The experimental estimates that were obtained confirm as a whole the results of the theoretical study conducted previously. Along with the guaranteed reliability in the asymptote, the developed method possesses high dynamic properties and can be recommended for application in tasks with small samples, the amount of which is commensurate with the response time (or memory) of a signal processing system.

Discussion of the obtained results. In the majority of work so far on studying the quality of oral speech, the heuristic approach based on auditory or expert estimates still dominates. And although their authors formulate their results in terms of statistical estimates and conclusions, in the absence of a strict criterion of effectiveness they have an essentially deterministic, individual nature and are consequently not beyond the subjective characteristics of specific texts and the evaluation of specific speakers. This article presents a criterion of a different type. Its theoretical justification is based on the principle of the minimum of information mismatch by Kulbaka–Leybler. The main distinctive feature of the criterion is the presence of high dynamic properties in the calculations for resolving the issue of small samples. It was shown in practice, using an example of speech analytics, that when using the information index (7) it is necessary to have a speech signal duration of several minutes so that the evaluation of the acoustic voice quality of this speaker be sufficiently precise and informative.

Conclusion.
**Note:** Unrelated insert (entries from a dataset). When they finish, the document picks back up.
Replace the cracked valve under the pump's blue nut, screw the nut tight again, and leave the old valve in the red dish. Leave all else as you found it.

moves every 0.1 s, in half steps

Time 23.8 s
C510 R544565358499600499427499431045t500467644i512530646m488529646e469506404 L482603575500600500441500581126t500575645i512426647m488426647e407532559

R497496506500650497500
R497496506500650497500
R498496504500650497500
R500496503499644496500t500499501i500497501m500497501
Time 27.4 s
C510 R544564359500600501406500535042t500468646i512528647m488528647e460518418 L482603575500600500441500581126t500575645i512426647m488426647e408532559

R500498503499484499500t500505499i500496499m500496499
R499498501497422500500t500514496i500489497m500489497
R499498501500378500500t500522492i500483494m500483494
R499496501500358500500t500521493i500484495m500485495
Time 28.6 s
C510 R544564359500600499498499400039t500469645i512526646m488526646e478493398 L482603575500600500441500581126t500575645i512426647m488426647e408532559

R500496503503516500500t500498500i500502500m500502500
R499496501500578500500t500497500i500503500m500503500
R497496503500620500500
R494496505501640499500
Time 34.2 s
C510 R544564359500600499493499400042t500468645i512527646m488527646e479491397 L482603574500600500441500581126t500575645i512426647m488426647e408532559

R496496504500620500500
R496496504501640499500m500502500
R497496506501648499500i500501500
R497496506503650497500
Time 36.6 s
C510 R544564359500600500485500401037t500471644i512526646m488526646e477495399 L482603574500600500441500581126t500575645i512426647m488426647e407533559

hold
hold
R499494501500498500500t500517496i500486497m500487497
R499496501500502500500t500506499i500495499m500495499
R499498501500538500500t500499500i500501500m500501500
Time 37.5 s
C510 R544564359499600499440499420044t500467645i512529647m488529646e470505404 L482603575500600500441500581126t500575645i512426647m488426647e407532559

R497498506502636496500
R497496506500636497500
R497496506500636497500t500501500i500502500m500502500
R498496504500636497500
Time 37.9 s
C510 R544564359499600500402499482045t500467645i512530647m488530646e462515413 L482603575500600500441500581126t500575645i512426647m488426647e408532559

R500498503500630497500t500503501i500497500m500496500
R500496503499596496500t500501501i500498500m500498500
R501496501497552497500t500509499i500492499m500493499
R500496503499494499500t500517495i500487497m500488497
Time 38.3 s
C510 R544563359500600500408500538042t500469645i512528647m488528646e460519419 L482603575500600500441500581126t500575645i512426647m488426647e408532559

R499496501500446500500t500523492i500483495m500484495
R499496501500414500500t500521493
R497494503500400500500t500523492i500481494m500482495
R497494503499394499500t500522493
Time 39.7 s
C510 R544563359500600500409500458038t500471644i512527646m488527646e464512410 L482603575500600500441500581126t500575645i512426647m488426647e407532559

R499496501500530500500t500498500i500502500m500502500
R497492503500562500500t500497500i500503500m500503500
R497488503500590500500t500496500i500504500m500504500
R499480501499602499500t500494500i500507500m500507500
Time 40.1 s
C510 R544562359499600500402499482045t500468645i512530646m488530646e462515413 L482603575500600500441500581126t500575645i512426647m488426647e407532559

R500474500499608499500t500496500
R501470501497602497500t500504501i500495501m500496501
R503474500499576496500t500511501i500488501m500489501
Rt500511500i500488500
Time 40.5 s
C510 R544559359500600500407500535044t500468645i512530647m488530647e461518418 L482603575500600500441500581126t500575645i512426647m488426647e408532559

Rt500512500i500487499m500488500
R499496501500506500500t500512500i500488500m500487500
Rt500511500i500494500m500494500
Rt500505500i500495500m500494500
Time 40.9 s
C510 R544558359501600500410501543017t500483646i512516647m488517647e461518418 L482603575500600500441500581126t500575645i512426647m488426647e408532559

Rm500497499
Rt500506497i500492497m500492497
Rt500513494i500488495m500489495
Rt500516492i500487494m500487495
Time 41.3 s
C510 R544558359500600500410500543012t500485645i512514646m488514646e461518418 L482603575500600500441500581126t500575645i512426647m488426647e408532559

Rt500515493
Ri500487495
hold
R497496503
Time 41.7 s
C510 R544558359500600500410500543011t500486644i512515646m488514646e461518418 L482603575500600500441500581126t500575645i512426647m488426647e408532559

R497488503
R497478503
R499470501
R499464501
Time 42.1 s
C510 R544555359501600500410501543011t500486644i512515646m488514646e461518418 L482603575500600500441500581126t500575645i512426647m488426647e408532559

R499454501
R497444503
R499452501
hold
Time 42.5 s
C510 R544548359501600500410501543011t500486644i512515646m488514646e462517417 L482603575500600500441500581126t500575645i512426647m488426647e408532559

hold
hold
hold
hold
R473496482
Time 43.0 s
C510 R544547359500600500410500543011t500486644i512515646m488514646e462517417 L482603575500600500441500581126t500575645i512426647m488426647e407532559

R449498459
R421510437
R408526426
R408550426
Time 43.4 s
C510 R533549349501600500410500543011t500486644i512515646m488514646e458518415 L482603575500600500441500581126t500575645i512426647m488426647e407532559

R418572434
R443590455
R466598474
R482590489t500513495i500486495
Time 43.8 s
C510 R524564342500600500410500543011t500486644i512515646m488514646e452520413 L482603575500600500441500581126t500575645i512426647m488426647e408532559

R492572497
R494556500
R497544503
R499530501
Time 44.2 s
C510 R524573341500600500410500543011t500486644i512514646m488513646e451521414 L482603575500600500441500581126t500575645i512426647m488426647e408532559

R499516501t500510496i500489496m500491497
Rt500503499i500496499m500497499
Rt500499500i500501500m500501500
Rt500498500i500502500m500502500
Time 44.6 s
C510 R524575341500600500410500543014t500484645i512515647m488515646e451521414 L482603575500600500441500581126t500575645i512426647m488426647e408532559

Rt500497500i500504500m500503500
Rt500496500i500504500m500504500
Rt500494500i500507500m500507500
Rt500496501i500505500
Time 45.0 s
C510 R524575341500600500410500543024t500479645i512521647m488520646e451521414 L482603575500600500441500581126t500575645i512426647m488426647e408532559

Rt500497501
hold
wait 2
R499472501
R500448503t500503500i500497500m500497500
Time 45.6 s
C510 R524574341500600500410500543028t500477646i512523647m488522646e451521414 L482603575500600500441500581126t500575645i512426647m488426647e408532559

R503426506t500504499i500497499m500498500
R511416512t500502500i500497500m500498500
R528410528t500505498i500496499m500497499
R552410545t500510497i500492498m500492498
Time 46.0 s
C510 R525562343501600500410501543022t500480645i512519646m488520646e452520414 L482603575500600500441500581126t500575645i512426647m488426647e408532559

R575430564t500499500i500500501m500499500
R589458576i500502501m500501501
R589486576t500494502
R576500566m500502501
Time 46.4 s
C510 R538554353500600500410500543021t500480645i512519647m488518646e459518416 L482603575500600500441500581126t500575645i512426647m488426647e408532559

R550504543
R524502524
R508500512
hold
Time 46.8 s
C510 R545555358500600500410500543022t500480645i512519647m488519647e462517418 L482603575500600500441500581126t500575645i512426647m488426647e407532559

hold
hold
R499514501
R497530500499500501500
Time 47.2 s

Strict substantiation of a new method of measuring voice quality using the Kulbaka–Leybler information metric follows from the results of the test that has been conducted. Requirements have been defined for the volume of representative speech material. The proposed method, unlike the majority of known methods, extends to different speech streams, various times, and any conditions of speech production. The results obtained in this article are important for both the theory and the practice of acoustic measurement. The fields of application of the studied method includes the theory and technology of digital speech processing, as well as modern speech technologies in daily life, production, and transport, where voice quality is a key factor from the point of view of overall performance of system as a whole.